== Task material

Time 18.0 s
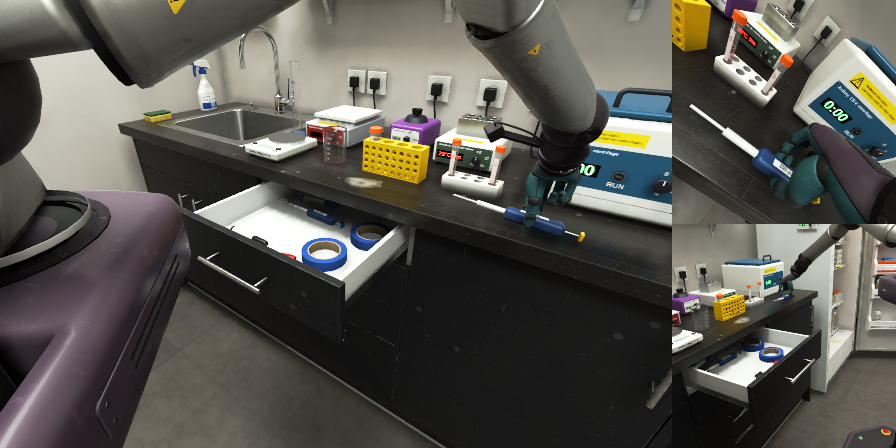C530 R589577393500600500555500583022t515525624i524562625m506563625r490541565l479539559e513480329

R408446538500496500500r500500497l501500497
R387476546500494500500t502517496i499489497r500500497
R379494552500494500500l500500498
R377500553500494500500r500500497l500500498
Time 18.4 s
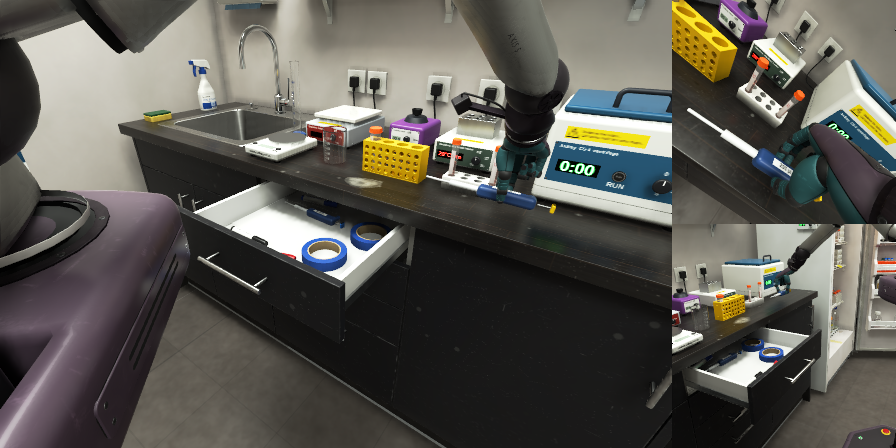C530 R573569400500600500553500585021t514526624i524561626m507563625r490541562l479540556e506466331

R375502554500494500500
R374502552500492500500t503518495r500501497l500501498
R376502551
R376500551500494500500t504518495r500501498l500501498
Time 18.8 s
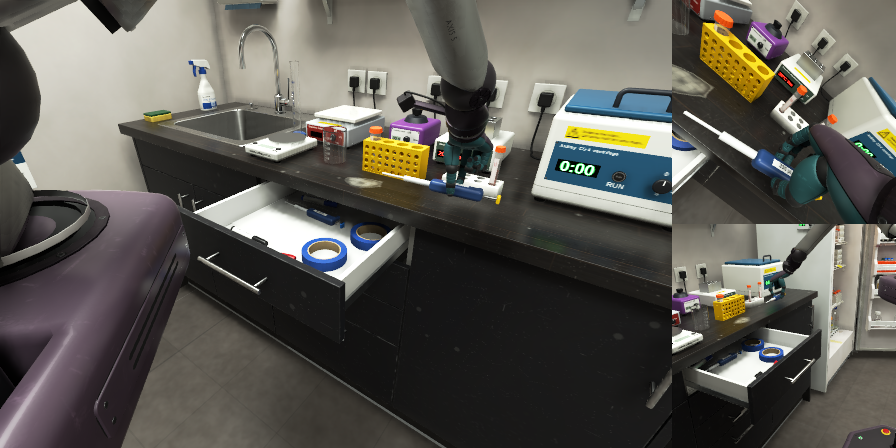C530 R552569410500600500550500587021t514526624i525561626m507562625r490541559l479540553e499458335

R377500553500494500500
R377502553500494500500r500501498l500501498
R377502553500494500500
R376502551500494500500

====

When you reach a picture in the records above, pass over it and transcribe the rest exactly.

Time 18.0 s
C530 R589577393500600500555500583022t515525624i524562625m506563625r490541565l479539559e513480329

R408446538500496500500r500500497l501500497
R387476546500494500500t502517496i499489497r500500497
R379494552500494500500l500500498
R377500553500494500500r500500497l500500498
Time 18.4 s
C530 R573569400500600500553500585021t514526624i524561626m507563625r490541562l479540556e506466331

R375502554500494500500
R374502552500492500500t503518495r500501497l500501498
R376502551
R376500551500494500500t504518495r500501498l500501498
Time 18.8 s
C530 R552569410500600500550500587021t514526624i525561626m507562625r490541559l479540553e499458335

R377500553500494500500
R377502553500494500500r500501498l500501498
R377502553500494500500
R376502551500494500500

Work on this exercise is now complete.